Looking at the graph i only see a few spikes that go above 512.
Next step is to convert the input values into Decibel.
To do this we need to know the sensitivity of the microphone circuit, which in my case was a SparkFun Electret Microphone Breakout
According to the Datasheet the microphone has a sensitivity of -44±2.0,(0dB=1V/Pa) at 1K Hz.
1 Pa (pascal) equals 94 dB sound pressure (SPL).
The rule for converting volts to dB is
20 × log10(V1/Vo)
V1 is the voltage we read from the amp. Vo we get from the mic sensitivity : -46 DBv, which is 0.005011872 V RMS / Pa
To get to dB SPL we need to add the sensitivity of the mic (-44) to the converted reading, along with the value of 1Pa (94 dB), and finally subtract the gain of the amp.
To apply this to the logged data, we need to convert the data back to the original logged format, and then apply the formula to the data. Log doesn’t work for 0 values, so we need to filter those out as well, which is fine considering that 0 is most likely a bad reading.
import math
sensitivity_rms = float(0.005011872)
data = pd.Series({datetime.strptime('2017/12/13 {}'.format(a[1]),'%Y/%m/%d %H%M%S').time(): (20 * math.log10(math.fabs(float(a[2])/sensitivity_rms))) for a in input if float(a[2]) > 0})
We have now converted the logged volts to dB, but we still need to take into account the gain. According to the specs, the gain should be around 80V/V, but they measured it closer to 60V/V, so we’ll use that. Using the above formula for converting volts to dB, we end up with 35.563025 dB. We need to subtract the gain from the calculated dB value.

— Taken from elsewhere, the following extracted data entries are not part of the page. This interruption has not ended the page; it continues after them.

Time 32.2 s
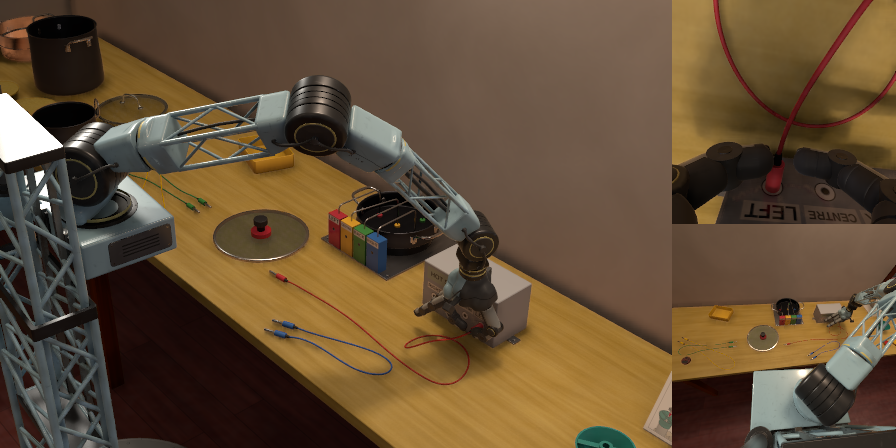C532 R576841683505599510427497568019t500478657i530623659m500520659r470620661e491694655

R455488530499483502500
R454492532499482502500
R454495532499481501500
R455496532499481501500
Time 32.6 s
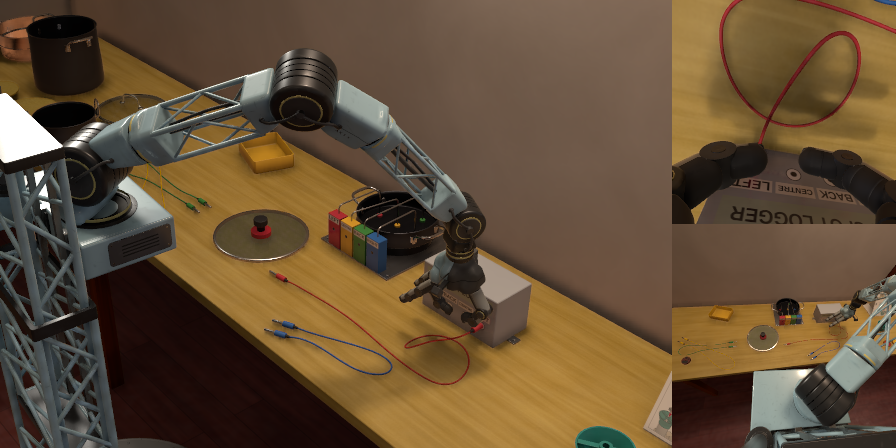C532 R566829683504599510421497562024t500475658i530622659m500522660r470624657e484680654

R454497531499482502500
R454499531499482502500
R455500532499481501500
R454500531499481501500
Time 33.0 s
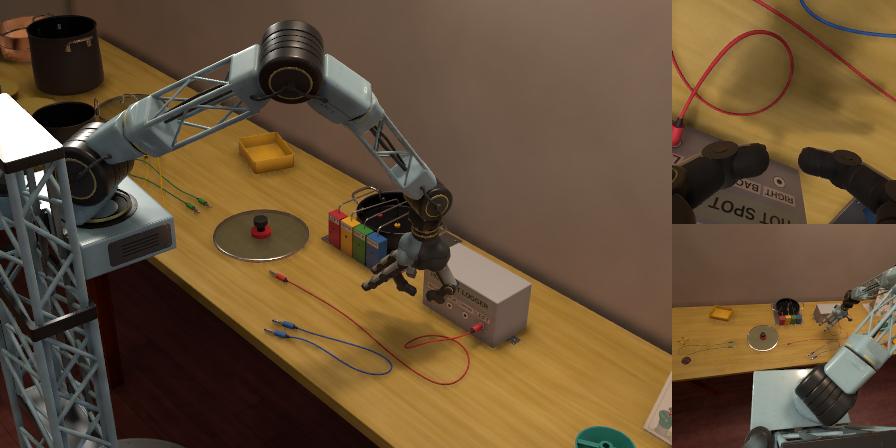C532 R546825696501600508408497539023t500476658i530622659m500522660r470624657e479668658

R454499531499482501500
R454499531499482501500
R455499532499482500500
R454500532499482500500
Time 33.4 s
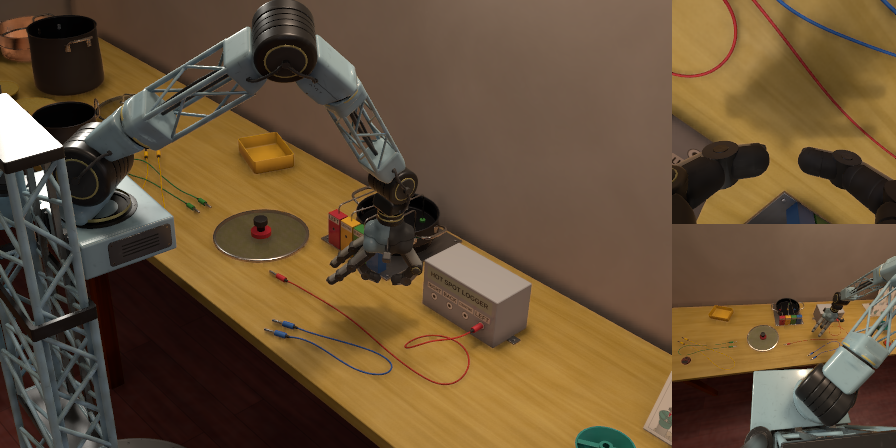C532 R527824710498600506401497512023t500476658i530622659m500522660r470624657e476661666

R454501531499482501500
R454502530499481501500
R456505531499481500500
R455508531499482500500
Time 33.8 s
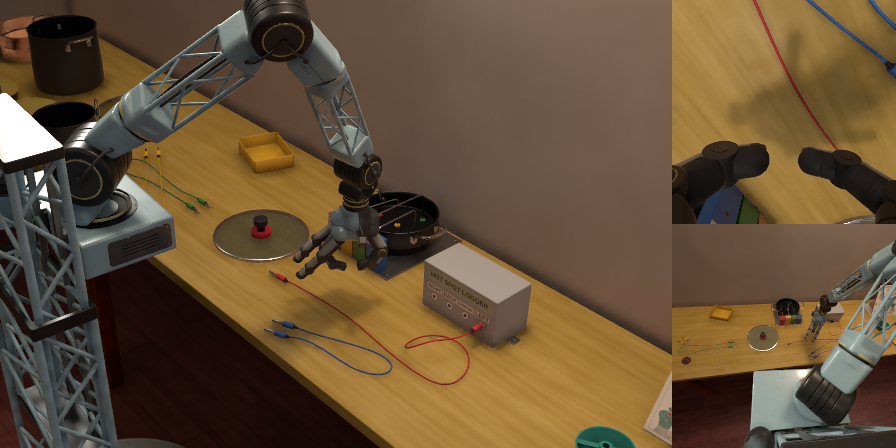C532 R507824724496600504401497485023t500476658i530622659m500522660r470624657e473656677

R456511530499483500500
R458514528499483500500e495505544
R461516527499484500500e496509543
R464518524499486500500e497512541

We will also use this step to convert to dB SPL.
gain = float(35.563025)
pa = float(94)
sensitivity = float(-44)
data = pd.Series({k: round(((sensitivity + data[k] + pa)- gain ),2) for k in data.to_dict()})
data = pd.DataFrame.from_dict(data)
data.rename(columns={0:'dB SPL'},inplace=True)

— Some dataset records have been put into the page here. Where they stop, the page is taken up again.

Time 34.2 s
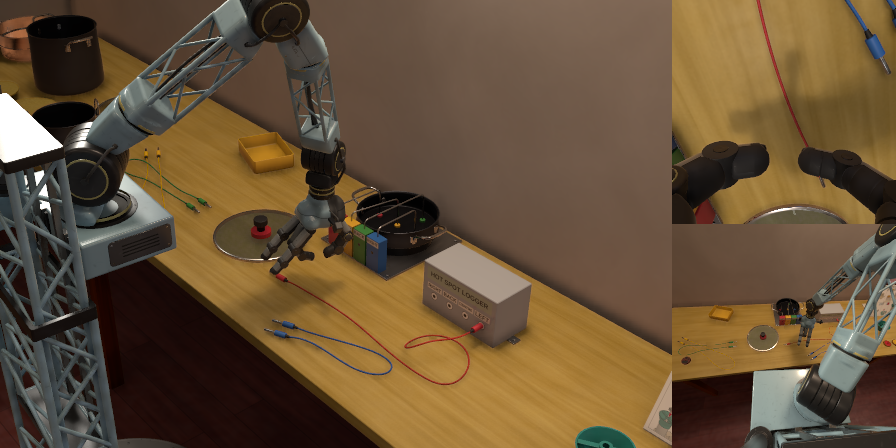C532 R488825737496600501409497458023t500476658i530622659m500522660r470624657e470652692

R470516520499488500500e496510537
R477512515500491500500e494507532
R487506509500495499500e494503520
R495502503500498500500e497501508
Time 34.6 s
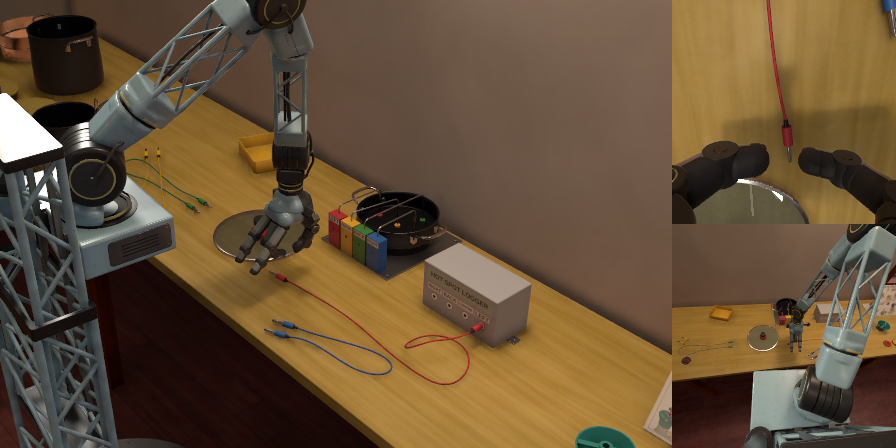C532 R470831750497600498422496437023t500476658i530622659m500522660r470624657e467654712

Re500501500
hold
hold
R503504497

Lets look at how the noise level has been throughout this relatively quiet day.
pl = data.plot(figsize=(20,10))
Lets look at the most interesting values, using the describe method
data.describe()
.dataframe thead th {
text-align: left;
}
.dataframe tbody tr th {
vertical-align: top;
}
So:
- Minimum sound pressure amounts to 10.6 dB SPL, or at little quieter than rustling leaves in a forest.

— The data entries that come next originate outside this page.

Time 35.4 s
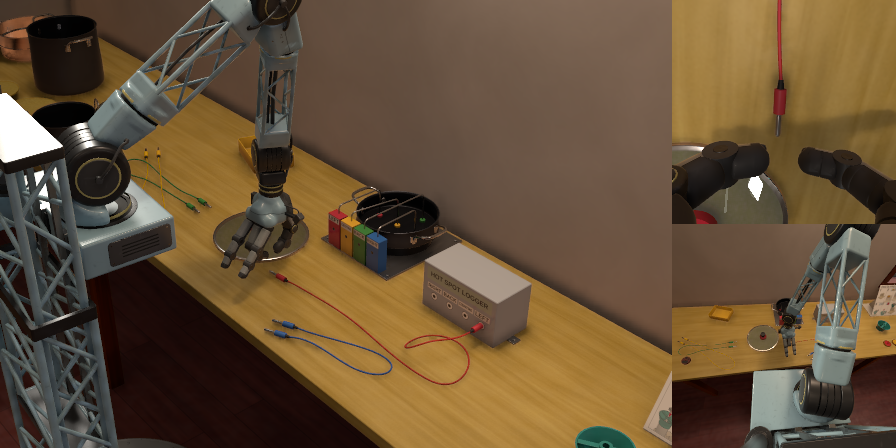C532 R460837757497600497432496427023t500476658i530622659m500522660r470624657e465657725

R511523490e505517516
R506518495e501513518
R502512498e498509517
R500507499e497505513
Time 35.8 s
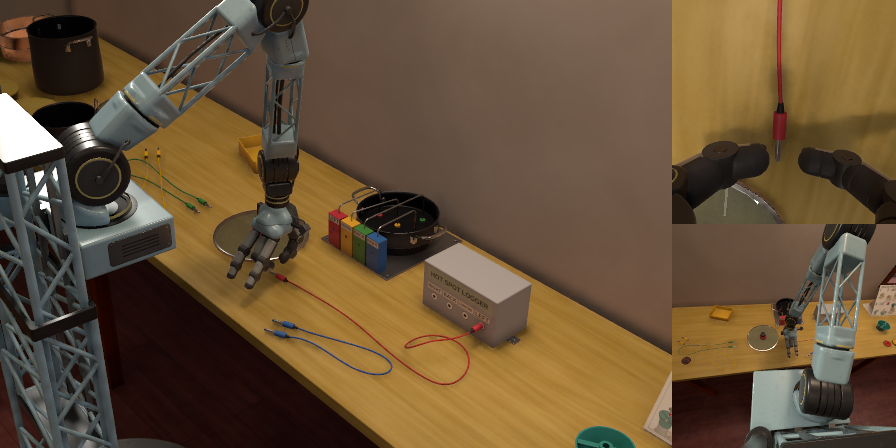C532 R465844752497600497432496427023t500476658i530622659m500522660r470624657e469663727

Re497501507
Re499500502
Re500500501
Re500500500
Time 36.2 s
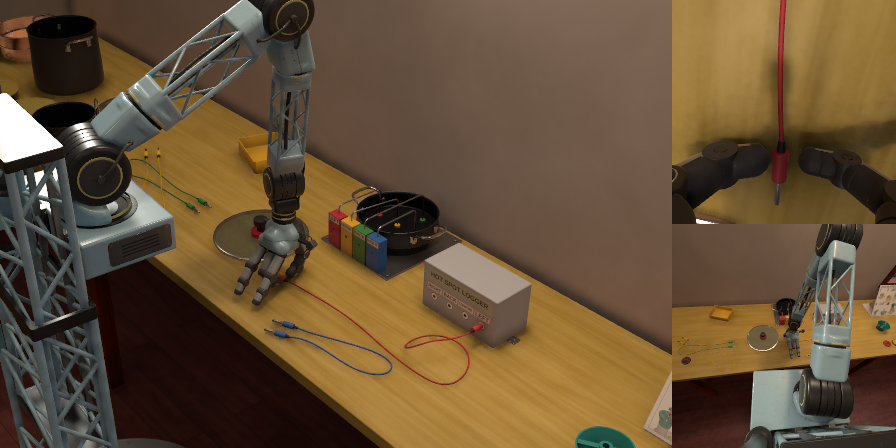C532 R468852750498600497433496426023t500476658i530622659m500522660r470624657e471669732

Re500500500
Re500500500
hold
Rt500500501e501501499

- Average is 32.5 dB SPL, which is roughly equivalent to a quiet room.
- Maximum is 63.27, which translates to somewhere between conversation at 1m distance and a vacuum cleaner.
- Std. Deviation is rather low, meaning that noise levels are closer to the Mean.
- 25 percent of the readings has been below 29.69 dB SPL
- the Median is 34.12 dB SPL
- 75 percent of the readings has been below 38.9 dB SPL.
- 95 percent of the readings has been below 45.41 dB SPL.
The above tells us that noise generally has been acceptable (somewhere between a quiet office and conversation), and only few readings has been higher.
Conclusion
As i said, the day was relatively quiet compared to the day before, and given the nature of this “study” which is to have fun, the mic was placed alongside a wall, in a plastic enclosure which is far from optimal, which makes this even less scientific.
Also, the measuring code was ported from C, which would probably take a lot more readings in the allotted 50ms, so i might increase the time to 75-100ms and see if that makes a difference, though i’m fairly sure most of the time spent during readings is spent with activating/measuring hardware, and not spent looping around in code.
To get a meaningful measure of sound pressure, you must take into account the distance to the source, which of course is not very practical in a large conference room with ~100 people in it.
My goal was to measure the sound levels at my listening position, which is have. I will continue to measure these PI Plannings, and hopefully have the luck to capture a noisy day as well, in which case i will make another post with my findings.